In electrochemical devices, chemical expansion can generate stress or strain that can lead to mechanical failure, and/or changes in mechanical properties including elastic moduli. Given the extreme environments and range of non-stoichiometric oxides in which chemical expansion can be expected, robust device design requires accurate, flexible, and rapid characterization of environmental conditions and materials that maximize (or minimize) chemical expansion in situ. However, methods used at present for characterizing chemomechanical expansion, such as dilatometry, synchrotron techniques, reflectometry, and others, are not amenable to thin films or are difficult to implement in standard laboratory settings.

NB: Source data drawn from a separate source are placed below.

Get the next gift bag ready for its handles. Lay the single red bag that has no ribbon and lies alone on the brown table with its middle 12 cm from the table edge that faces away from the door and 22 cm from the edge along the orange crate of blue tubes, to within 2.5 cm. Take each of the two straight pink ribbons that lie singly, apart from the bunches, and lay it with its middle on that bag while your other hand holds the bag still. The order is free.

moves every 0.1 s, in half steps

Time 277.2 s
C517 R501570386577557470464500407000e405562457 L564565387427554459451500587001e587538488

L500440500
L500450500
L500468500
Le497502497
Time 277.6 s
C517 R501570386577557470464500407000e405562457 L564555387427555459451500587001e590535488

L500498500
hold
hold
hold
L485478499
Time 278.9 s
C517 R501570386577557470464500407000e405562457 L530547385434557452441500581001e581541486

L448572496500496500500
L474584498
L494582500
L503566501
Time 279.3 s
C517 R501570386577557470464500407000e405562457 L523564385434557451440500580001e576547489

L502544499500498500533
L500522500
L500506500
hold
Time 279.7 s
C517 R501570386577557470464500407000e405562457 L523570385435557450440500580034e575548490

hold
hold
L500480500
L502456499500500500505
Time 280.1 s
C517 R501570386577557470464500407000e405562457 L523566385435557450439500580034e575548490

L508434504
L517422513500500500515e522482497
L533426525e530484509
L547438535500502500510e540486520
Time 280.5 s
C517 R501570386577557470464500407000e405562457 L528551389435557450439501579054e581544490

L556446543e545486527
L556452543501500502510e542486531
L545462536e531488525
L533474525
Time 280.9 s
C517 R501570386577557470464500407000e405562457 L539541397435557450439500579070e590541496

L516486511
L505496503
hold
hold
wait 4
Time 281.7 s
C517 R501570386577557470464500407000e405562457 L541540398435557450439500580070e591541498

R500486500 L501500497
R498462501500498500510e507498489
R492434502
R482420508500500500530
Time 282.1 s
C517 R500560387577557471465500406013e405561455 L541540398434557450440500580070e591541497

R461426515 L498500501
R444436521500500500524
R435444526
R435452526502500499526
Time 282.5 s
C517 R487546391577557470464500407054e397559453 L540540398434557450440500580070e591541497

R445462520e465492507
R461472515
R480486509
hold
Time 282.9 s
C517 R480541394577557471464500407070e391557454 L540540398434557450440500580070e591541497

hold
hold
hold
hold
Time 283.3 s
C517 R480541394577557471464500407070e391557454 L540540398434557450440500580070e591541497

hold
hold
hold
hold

Recently, Swallow et al. described an approach for characterizing thin film non-stoichiometric oxide chemical expansion at high temperatures by way of electrochemically induced actuation that addresses the above needs². That work characterized volume change within a fluorite film of Pr_xCe_1-xO_2-δ (PCO) and structural deflection of the PCO/YSZ (yttria-stablized zirconia) bilayer during electrochemical pumping of oxygen ions into the PCO film. It also demonstrated a positive attribute of such chemical expansion in the form of high temperature oxide actuators, which harness electrochemically generated chemical strain to produce measurable, nanoscale device deflections. The actuation produced ranged between 5-15 nm of displacement amplitude depending on the experimental conditions².

Here, we provide an extended and graphically rich analysis of electrical and mechanical response data from such experiments. We model the current and mechanical response of PCO to an electrochemical driving force using previously established defect equilibria and kinetic relationships for that oxide, demonstrating the contributions that material properties and sample geometries make to device deflection and electrochemical pumping. We also extend the measurement approach to an additional material system, the perovskite-structured oxide SrTi_0.65Fe_0,35O_3-δ (STF) used as part of magnetic memory devices, gas transport membranes, and fuel cells. This case study demonstrates the broad applicability of this measurement method, as well as means to leverage chemical expansion effects at elevated temperatures for diverse actuating and functional devices.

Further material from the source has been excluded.